Here are the main differences between private, internal, public and external functions in Solidity:
Private: Can only be called within the currently executing contract, not externally or inherited. Not part of the ABI.
Internal: Can be called internally from current contract or inherited contracts/libraries. Not part of the ABI.
Public: Part of the ABI and contract interface. Can be called externally or internally.
External: Part of the ABI but cannot access contract state. Can only be called externally from other contracts.
In summary:
Private: callable only within current contract
Internal: callable internally or by inheriting contracts
Public: callable internally or externally via ABI
External: callable externally via ABI but not state-changing
The visibility degrees follow this order:
private < internal < public < external
With private being the most restrictive and external the most accessible from outside the contract and inheriting contracts. 2-Approximately, how large can a smart contract be?
There is no hard limit on the size of smart contracts in Ethereum, but there are some practical constraints:
Code size: Contract bytecode (compiled code) is typically limited to around 24KB due to EVM limitations. Larger code requires optimization.
Deployment cost: Deploying large contracts can be prohibitively expensive due to high upfront gas costs of several million gas or more.
Complexity: Very large contracts with many operations slow down node verification times and can impact decentralization.
Updating: Updating logic in deployed contracts is complex/costly for large codebases, favoring smaller focused updates.
Testing: Thoroughly testing contracts with many operations and edge cases becomes intractable at larger sizes.
In general, contracts larger than around 5KB start facing significant constraints. Most real-world contracts are below 1KB.
As a rough guideline:
Up to 5KB: Typical size for production contracts
5-20KB: Possible but requiring careful optimization
20-24KB: Theoretical limit, extremely large
Over 24KB: Not viable, would require optimization techniques like splitting across multiple contracts.
So in summary, while theoretically unbounded - practical constraints of deployment costs, complexity and maintainability favor targeting smaller contract sizes below 5KB whenever possible. @EthSecurity1
1-What is the difference between private, internal, public, and external functions?
Here are the main differences between private, internal, public and external functions in Solidity:
Private: Can only be called within the currently executing contract, not externally or inherited. Not part of the ABI.
Internal: Can be called internally from current contract or inherited contracts/libraries. Not part of the ABI.
Public: Part of the ABI and contract interface. Can be called externally or internally.
External: Part of the ABI but cannot access contract state. Can only be called externally from other contracts.
In summary:
Private: callable only within current contract
Internal: callable internally or by inheriting contracts
Public: callable internally or externally via ABI
External: callable externally via ABI but not state-changing
The visibility degrees follow this order:
private < internal < public < external
With private being the most restrictive and external the most accessible from outside the contract and inheriting contracts. 2-Approximately, how large can a smart contract be?
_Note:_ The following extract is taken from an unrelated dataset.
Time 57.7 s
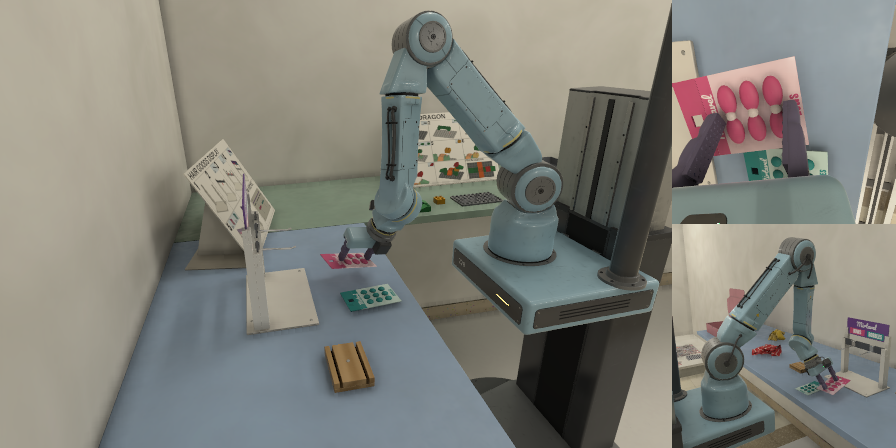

There is no hard limit on the size of smart contracts in Ethereum, but there are some practical constraints:
Code size: Contract bytecode (compiled code) is typically limited to around 24KB due to EVM limitations. Larger code requires optimization.
Deployment cost: Deploying large contracts can be prohibitively expensive due to high upfront gas costs of several million gas or more.
Complexity: Very large contracts with many operations slow down node verification times and can impact decentralization.
Updating: Updating logic in deployed contracts is complex/costly for large codebases, favoring smaller focused updates.
Testing: Thoroughly testing contracts with many operations and edge cases becomes intractable at larger sizes.
In general, contracts larger than around 5KB start facing significant constraints. Most real-world contracts are below 1KB.
As a rough guideline:
Up to 5KB: Typical size for production contracts
5-20KB: Possible but requiring careful optimization
20-24KB: Theoretical limit, extremely large
Over 24KB: Not viable, would require optimization techniques like splitting across multiple contracts.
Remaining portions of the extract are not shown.